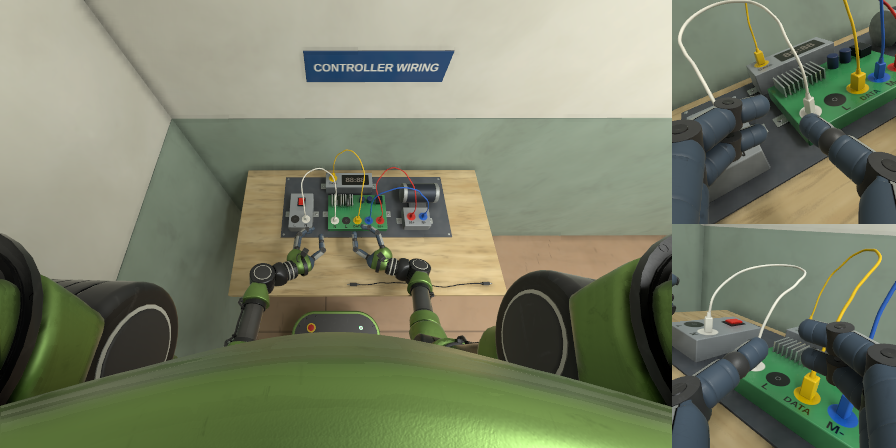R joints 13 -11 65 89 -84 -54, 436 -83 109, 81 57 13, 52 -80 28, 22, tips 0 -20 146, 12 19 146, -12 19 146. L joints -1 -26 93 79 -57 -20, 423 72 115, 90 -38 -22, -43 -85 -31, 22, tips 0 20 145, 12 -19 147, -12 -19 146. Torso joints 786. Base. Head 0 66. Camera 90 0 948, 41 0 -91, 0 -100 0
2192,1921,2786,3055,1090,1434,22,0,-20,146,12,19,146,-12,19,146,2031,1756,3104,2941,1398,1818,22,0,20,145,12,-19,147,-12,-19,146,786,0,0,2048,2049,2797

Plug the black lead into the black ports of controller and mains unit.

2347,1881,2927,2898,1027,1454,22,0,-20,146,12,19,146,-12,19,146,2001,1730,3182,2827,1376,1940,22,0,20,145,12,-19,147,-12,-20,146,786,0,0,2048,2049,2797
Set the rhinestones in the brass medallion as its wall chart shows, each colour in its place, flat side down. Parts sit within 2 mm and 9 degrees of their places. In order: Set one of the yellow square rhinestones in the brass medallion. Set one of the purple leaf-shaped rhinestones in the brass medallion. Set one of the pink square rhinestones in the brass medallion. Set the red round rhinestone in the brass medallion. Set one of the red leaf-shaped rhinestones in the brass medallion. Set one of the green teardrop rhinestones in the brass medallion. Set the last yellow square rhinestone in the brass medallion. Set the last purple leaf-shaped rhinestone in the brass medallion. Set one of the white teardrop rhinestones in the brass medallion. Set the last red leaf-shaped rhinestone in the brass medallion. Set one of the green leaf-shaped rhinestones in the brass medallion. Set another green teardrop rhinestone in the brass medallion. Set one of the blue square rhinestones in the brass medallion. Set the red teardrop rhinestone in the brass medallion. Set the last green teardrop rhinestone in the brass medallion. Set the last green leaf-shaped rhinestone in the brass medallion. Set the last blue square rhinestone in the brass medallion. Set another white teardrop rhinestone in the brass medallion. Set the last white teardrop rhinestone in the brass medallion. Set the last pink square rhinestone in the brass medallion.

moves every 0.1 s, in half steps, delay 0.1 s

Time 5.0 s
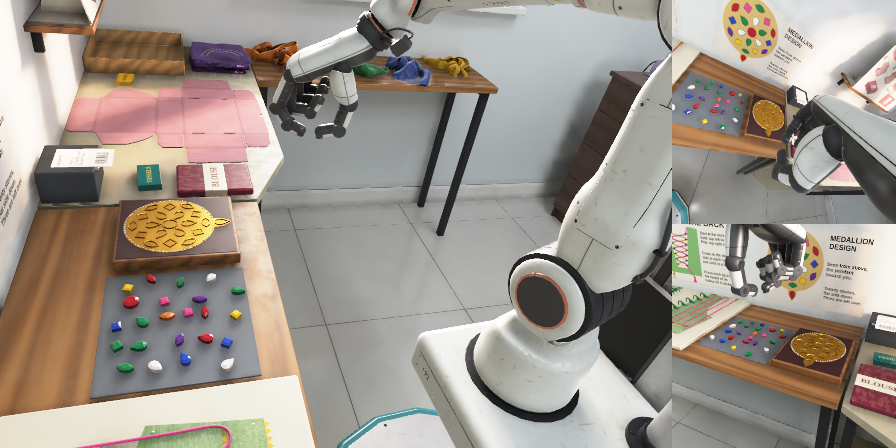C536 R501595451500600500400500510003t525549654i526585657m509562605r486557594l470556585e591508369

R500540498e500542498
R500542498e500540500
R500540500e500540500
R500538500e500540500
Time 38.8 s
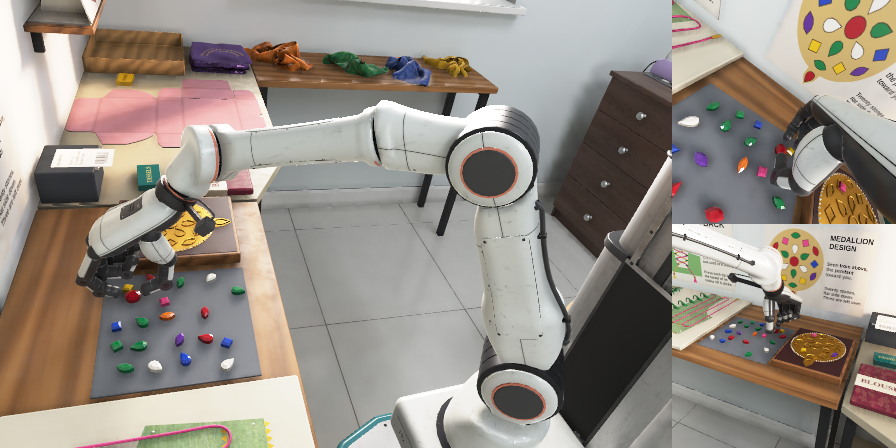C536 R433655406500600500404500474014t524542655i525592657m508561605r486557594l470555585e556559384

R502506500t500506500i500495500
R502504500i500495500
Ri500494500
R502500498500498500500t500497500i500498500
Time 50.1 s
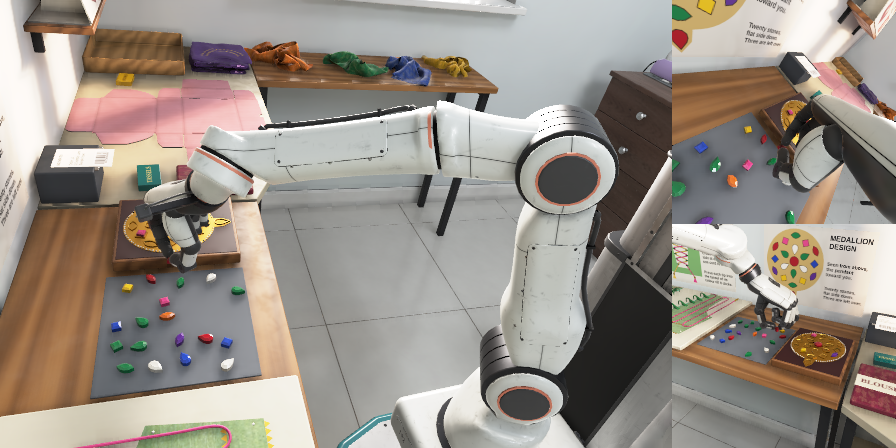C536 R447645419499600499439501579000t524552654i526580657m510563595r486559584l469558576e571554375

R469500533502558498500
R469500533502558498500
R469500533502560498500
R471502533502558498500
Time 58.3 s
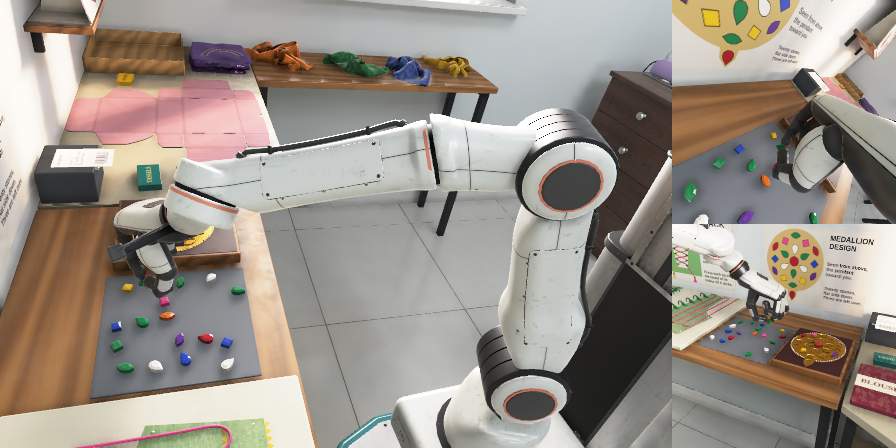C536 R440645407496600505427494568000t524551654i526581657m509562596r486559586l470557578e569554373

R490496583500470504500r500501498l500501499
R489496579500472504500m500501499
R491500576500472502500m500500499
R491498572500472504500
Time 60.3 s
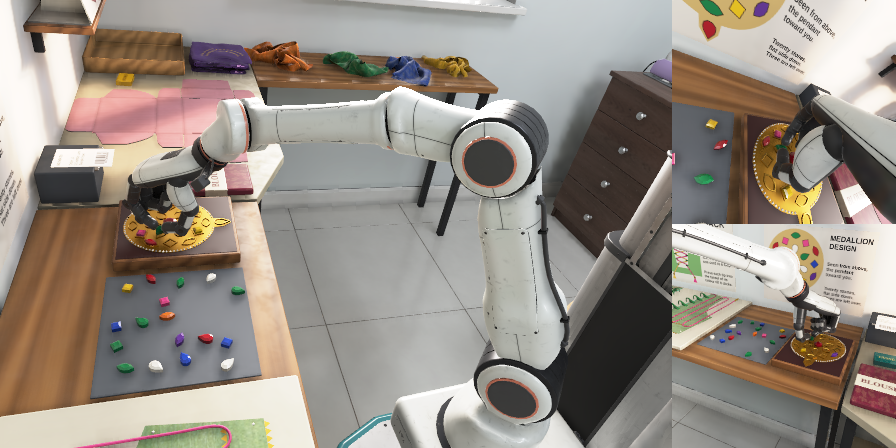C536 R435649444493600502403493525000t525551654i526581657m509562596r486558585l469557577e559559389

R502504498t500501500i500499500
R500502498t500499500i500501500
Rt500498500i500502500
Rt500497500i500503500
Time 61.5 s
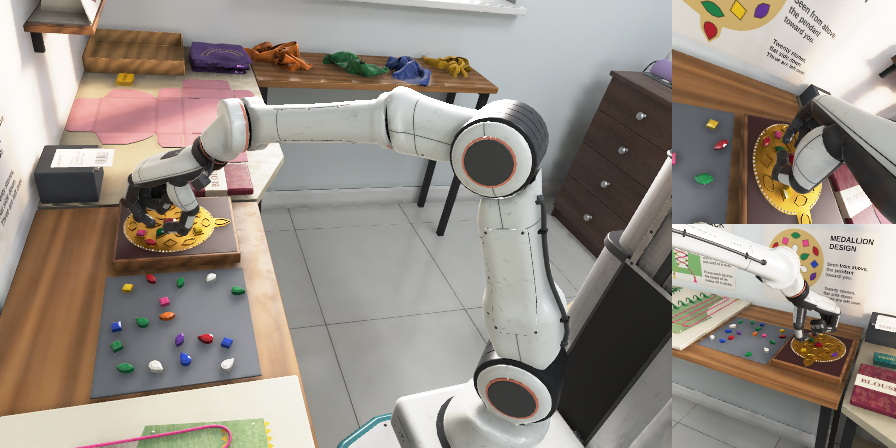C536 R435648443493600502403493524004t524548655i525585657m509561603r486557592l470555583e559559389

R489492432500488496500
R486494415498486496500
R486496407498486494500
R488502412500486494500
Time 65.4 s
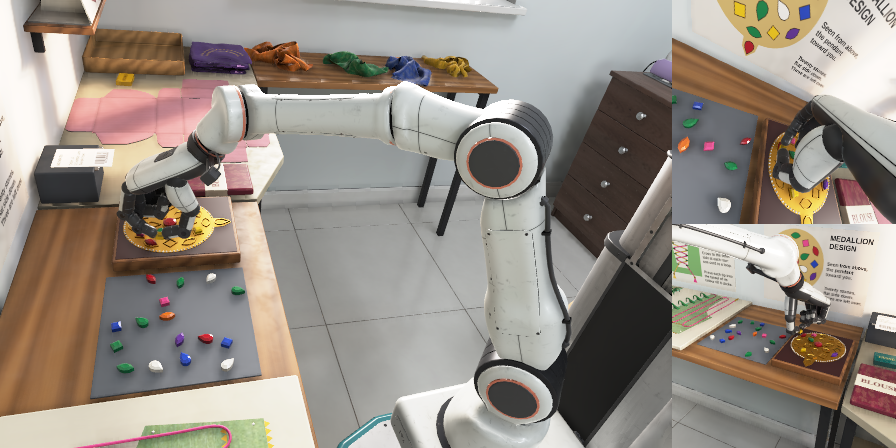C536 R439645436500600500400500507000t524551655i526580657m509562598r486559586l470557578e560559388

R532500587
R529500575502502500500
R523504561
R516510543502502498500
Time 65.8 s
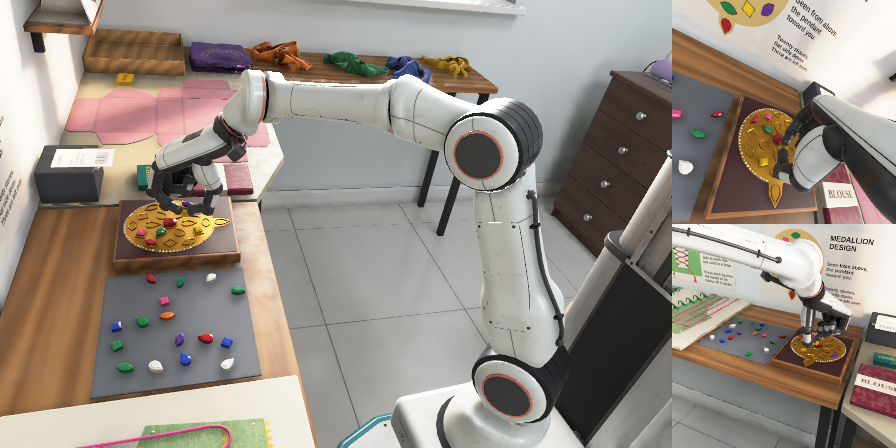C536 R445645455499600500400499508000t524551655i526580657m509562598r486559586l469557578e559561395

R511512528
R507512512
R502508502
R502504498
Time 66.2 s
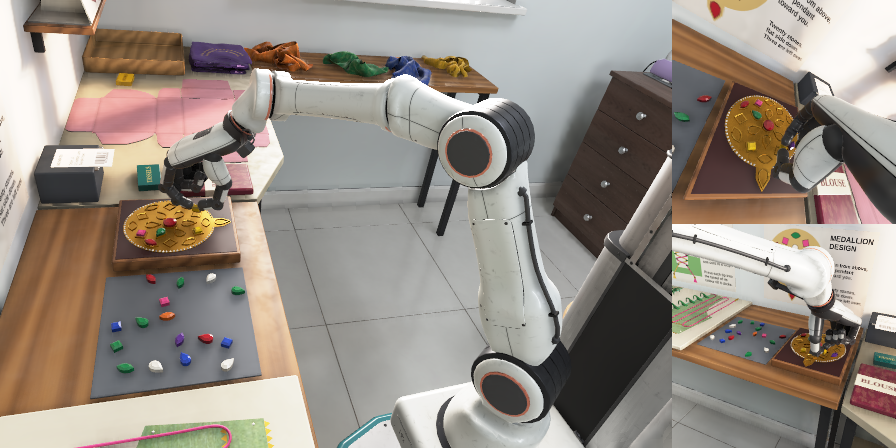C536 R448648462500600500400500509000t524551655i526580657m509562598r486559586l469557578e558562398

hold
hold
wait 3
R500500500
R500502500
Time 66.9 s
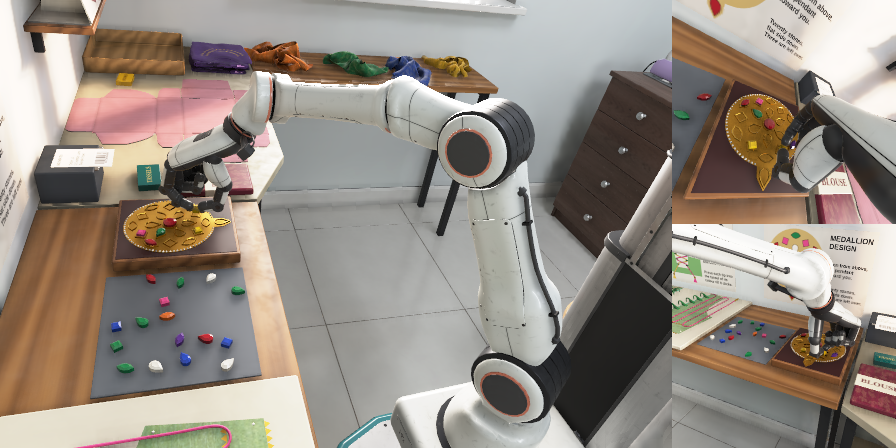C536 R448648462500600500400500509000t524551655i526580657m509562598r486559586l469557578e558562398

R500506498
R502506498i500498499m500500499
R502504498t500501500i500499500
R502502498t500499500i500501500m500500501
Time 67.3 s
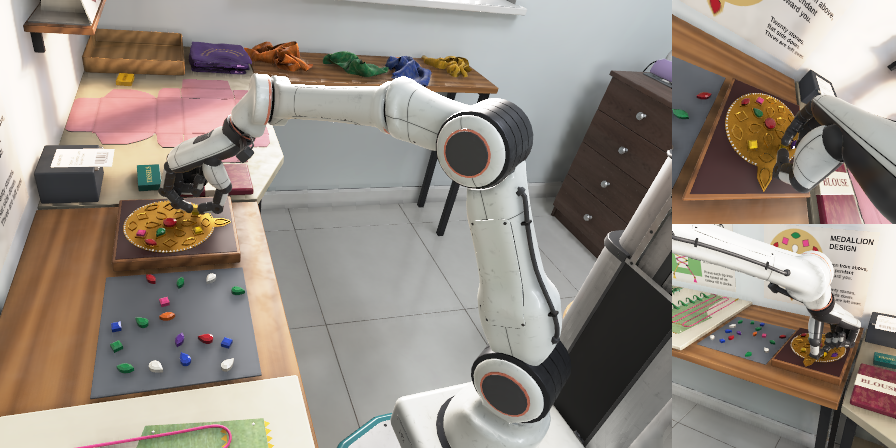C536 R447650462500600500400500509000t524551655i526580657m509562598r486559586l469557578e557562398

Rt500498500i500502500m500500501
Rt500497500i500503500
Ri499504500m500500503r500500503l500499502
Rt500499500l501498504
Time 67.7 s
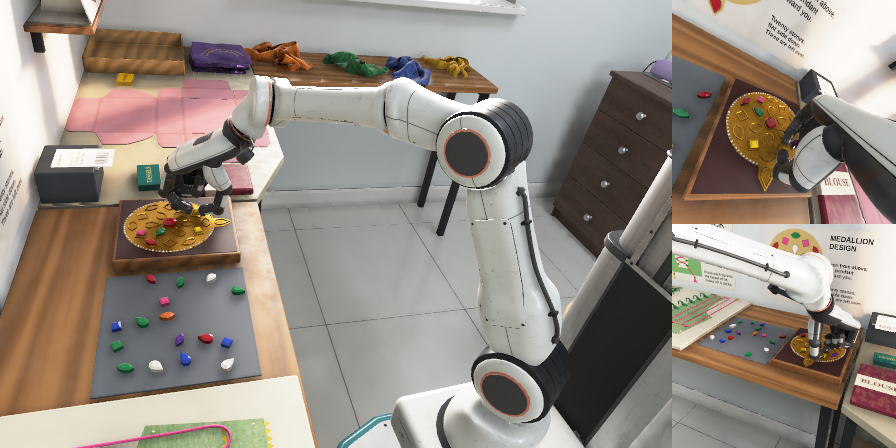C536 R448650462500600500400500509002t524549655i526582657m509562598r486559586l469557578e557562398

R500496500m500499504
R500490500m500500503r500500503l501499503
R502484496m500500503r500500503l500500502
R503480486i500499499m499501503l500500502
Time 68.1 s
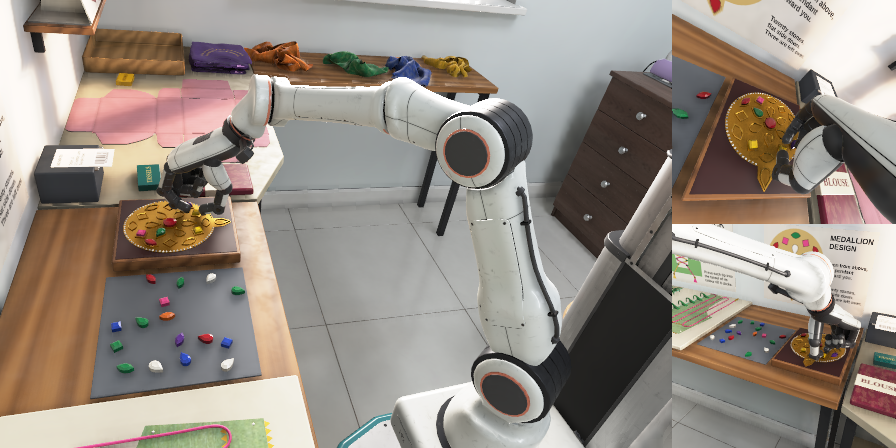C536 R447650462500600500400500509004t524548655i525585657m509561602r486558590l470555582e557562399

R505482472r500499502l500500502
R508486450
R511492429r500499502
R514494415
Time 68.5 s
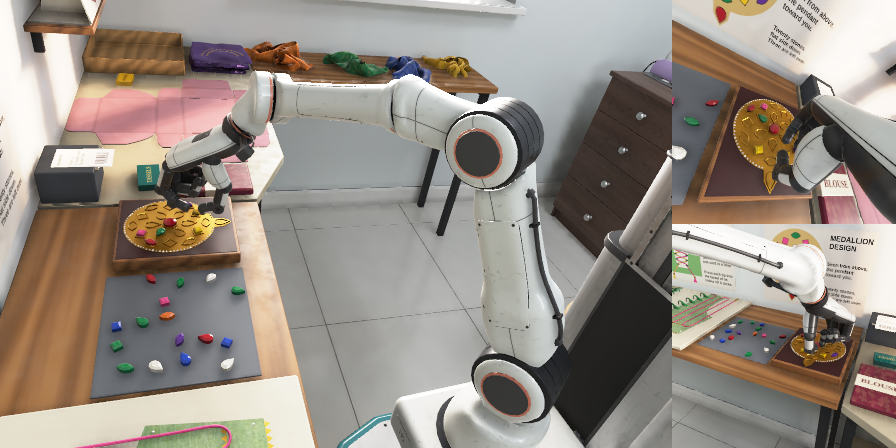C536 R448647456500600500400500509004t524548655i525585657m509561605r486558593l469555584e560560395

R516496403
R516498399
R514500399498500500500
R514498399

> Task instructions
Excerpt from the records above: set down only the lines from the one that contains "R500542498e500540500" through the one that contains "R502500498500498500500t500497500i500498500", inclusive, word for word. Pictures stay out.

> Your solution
R500542498e500540500
R500540500e500540500
R500538500e500540500
Time 38.8 s
C536 R433655406500600500404500474014t524542655i525592657m508561605r486557594l470555585e556559384

R502506500t500506500i500495500
R502504500i500495500
Ri500494500
R502500498500498500500t500497500i500498500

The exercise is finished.